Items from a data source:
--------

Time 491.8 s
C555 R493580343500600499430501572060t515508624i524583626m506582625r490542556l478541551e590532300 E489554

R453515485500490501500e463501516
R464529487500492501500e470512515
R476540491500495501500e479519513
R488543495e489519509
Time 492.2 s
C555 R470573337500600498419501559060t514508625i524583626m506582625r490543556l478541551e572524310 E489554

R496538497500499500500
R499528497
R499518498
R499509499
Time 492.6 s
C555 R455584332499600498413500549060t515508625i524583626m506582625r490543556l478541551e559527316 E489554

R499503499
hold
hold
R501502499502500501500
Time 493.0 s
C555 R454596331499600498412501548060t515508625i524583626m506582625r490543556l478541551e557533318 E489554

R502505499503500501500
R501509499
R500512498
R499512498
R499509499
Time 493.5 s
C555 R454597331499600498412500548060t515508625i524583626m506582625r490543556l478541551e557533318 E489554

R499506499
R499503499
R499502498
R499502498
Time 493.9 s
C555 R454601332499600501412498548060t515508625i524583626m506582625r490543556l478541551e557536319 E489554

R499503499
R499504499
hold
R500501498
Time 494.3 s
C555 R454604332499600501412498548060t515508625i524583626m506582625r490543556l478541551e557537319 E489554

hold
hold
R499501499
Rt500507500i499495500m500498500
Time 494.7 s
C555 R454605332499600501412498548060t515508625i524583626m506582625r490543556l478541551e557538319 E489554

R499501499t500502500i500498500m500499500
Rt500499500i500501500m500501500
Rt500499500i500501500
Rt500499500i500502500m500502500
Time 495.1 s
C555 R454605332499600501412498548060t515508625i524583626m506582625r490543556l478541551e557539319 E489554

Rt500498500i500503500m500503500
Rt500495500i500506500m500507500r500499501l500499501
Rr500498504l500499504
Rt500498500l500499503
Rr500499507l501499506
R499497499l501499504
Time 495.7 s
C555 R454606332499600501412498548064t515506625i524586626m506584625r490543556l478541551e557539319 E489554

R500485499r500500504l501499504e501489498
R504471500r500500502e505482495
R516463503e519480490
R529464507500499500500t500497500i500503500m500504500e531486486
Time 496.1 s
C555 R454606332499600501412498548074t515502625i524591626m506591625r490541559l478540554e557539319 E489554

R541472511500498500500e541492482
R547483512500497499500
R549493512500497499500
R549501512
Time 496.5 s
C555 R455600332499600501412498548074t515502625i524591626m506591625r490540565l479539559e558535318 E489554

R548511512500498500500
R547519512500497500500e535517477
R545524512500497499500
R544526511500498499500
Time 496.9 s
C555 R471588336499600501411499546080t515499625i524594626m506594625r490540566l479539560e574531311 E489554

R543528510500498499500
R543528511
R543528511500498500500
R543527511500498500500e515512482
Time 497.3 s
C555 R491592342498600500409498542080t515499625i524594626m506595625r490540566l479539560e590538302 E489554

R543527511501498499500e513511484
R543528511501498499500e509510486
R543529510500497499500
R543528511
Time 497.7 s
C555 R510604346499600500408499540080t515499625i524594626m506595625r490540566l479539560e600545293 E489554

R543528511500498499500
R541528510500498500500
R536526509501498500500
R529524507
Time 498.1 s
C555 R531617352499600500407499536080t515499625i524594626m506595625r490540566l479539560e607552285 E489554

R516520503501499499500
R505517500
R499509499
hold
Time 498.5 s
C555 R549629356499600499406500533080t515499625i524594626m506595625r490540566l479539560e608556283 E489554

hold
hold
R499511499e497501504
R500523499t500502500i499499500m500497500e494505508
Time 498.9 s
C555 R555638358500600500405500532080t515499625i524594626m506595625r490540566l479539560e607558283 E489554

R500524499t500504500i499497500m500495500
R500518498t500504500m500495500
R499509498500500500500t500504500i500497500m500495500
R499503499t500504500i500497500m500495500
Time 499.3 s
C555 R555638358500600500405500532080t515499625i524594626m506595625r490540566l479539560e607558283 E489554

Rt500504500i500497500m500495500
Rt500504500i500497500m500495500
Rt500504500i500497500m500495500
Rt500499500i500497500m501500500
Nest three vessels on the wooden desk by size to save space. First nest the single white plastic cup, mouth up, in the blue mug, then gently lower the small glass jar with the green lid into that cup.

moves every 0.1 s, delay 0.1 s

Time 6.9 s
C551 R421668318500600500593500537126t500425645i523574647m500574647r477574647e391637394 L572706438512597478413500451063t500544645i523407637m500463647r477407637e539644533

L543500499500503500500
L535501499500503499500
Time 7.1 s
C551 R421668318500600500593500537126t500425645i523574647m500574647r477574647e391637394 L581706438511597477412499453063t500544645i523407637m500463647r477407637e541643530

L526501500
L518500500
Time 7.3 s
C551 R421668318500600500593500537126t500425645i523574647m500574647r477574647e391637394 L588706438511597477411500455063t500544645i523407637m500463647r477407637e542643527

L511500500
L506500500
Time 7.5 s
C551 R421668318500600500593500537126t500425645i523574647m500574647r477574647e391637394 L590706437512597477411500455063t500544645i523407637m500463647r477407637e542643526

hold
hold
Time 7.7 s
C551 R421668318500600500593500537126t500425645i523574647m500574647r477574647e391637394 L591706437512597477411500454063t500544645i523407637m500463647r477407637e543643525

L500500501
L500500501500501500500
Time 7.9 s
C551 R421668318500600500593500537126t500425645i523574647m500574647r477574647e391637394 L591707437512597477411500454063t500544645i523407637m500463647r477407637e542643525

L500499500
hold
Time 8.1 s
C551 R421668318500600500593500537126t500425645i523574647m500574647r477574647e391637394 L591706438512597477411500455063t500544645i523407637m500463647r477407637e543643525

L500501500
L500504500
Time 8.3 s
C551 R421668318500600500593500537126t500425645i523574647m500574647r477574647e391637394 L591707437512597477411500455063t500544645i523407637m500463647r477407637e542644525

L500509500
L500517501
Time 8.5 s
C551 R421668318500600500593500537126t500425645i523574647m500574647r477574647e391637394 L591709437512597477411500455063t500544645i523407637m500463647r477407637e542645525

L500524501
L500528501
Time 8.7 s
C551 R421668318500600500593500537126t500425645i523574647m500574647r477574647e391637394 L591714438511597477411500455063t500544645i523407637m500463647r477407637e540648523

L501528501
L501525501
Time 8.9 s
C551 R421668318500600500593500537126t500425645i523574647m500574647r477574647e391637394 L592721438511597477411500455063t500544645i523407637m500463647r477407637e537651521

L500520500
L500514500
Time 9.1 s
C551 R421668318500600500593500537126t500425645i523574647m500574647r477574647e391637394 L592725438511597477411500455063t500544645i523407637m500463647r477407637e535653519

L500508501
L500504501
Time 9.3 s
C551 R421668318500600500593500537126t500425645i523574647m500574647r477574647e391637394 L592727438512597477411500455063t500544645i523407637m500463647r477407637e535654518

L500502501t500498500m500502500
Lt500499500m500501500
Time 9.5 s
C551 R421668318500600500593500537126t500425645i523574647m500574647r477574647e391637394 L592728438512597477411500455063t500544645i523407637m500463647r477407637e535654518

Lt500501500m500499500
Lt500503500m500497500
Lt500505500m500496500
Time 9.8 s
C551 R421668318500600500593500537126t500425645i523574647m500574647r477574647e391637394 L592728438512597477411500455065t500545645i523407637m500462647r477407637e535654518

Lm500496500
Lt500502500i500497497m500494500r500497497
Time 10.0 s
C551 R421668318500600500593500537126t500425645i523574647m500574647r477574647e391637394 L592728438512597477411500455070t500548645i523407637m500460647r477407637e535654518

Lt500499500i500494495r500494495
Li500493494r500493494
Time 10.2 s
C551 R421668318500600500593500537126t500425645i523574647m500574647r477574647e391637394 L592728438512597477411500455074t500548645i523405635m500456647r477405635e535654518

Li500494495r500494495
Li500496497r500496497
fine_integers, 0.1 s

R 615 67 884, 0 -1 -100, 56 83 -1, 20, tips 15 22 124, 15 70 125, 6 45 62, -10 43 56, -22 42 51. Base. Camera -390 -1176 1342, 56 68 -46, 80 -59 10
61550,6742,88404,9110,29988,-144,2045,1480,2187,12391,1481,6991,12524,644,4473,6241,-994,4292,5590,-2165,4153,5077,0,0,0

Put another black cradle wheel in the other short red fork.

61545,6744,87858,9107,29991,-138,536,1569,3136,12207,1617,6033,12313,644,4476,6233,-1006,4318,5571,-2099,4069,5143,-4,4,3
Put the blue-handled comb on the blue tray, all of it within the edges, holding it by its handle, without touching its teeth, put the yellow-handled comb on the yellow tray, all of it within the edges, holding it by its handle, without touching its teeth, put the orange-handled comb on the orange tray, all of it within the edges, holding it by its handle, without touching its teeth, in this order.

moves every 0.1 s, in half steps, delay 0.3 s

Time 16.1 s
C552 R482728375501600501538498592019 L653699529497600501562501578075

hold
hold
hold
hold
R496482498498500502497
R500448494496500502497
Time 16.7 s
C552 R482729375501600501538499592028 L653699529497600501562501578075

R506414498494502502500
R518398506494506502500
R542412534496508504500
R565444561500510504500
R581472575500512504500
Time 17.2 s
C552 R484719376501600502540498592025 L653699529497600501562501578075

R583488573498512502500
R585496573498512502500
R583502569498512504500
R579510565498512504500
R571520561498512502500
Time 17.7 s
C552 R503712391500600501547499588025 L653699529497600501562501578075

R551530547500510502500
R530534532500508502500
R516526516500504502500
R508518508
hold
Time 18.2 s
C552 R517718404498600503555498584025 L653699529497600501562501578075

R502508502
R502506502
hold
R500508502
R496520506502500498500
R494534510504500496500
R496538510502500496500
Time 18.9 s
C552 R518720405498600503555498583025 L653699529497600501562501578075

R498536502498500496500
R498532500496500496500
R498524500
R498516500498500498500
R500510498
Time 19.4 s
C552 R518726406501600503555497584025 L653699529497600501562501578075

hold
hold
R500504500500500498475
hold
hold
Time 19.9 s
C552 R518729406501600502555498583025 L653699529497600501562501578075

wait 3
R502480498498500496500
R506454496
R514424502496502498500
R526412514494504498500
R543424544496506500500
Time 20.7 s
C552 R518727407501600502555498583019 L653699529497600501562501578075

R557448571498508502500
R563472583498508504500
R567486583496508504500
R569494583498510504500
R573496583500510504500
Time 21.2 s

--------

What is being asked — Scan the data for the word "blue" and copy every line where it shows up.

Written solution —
Nest three vessels on the wooden desk by size to save space. First nest the single white plastic cup, mouth up, in the blue mug, then gently lower the small glass jar with the green lid into that cup.
Put the blue-handled comb on the blue tray, all of it within the edges, holding it by its handle, without touching its teeth, put the yellow-handled comb on the yellow tray, all of it within the edges, holding it by its handle, without touching its teeth, put the orange-handled comb on the orange tray, all of it within the edges, holding it by its handle, without touching its teeth, in this order.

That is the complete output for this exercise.